The Taylor Key Award is one of the highest awards of the Society for Advancement of Management. This management awards is awarded annually to one or more persons for "the outstanding contribution to the advancement of the art and science of management as conceived by Frederick W. Taylor."

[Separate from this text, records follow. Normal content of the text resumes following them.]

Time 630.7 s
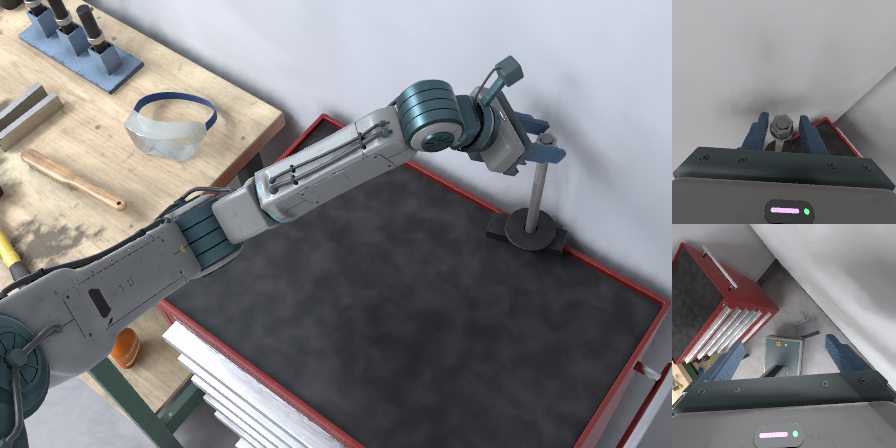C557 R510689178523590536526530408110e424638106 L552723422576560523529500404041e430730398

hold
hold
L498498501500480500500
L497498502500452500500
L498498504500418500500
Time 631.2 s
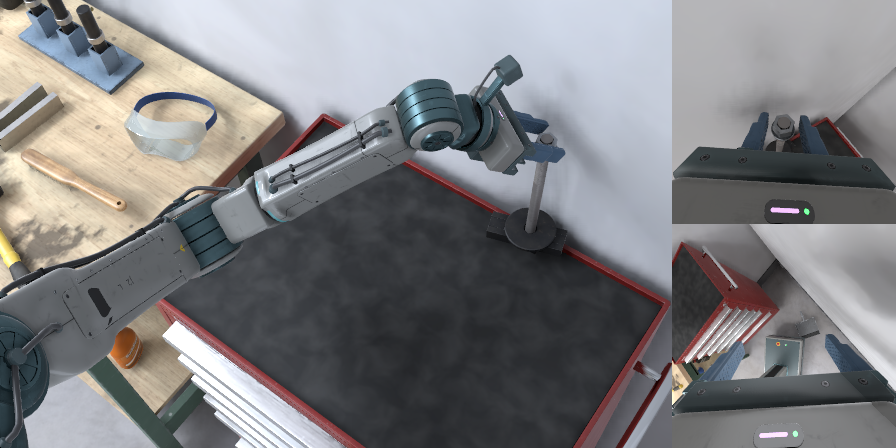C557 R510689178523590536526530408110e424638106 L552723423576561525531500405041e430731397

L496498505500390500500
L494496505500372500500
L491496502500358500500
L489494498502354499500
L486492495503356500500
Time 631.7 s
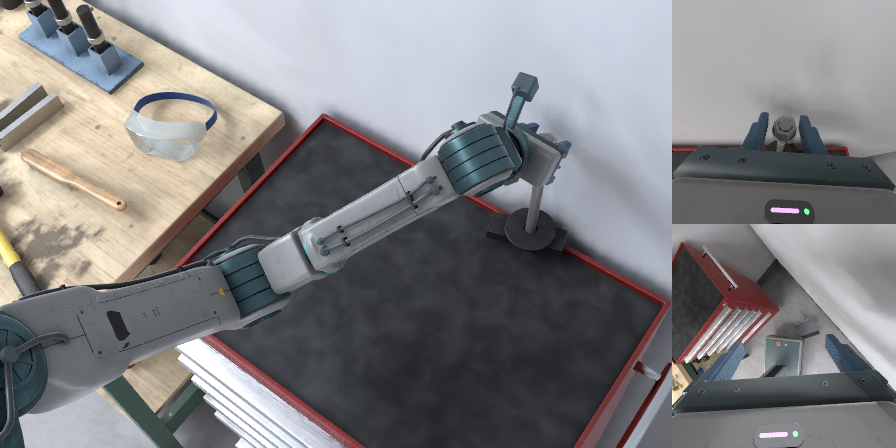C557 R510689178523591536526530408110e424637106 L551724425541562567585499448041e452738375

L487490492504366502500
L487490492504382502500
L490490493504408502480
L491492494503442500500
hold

The Taylor Key has been awarded in cooperation with the American Management Association.

== Award winners ==
The award winners have been:

- 1937: George W. Barnwell, and George T. Trundle Jr.
- 1938: Asa A. Knowles, and Hugo Diemer
- 1939: Moritz A. Dittmer and William H. Gesell and
- 1940: Henry S. Dennison
- 1941: Morris L. Cooke
- 1942: King Hathaway
- 1943: Harlow S. Person
- 1944: Henry P. Kendall
- 1945: Henry P. Dutton
- 1946: Robert B. Wolf
- 1947: Harry Arthur Hopf
- 1948: Dexter S. Kimball
- 1949: Herbert C. Hoover
- 1950: Brehon B. Somervell
- 1951: No Award
- 1952: Harold F. Smiddy and Donald K. Davis
- 1954: Henning W. Prentis
- 1956: F. J. Roethlisberger
- 1958: Ralph C. Davis ; Frank Henry Neely
- 1960: John B. Joynt
- 1961: Lawrence A. Appley
- 1963: Harold B. Maynard and Lyndall F. Urwick
- 1965: Phil Carroll
- 1966: Robert S. McNamara
- 1967: Peter F. Drucker
- 1968: Nobuo Noda
- 1971. Donald C. Burnham
- 1972: John F. Mee
- 1973: J. Allyn Taylor
- 1974: Harold Koontz
- 1980: Edward C. Schleh
- 1982: Allan H. Mogensen
- 1983: W. Edwards Deming
- 1998: Nobuo Shigenaga
- 2000: Moustafa H. Abdelsamad
- 2005: William I. Sauser, Jr.
- 2019: Edwin A. Fleishman

Other prominent winners of the Taylor Key Awards have been Don G. Mitchell, and Kaichiro Nishino.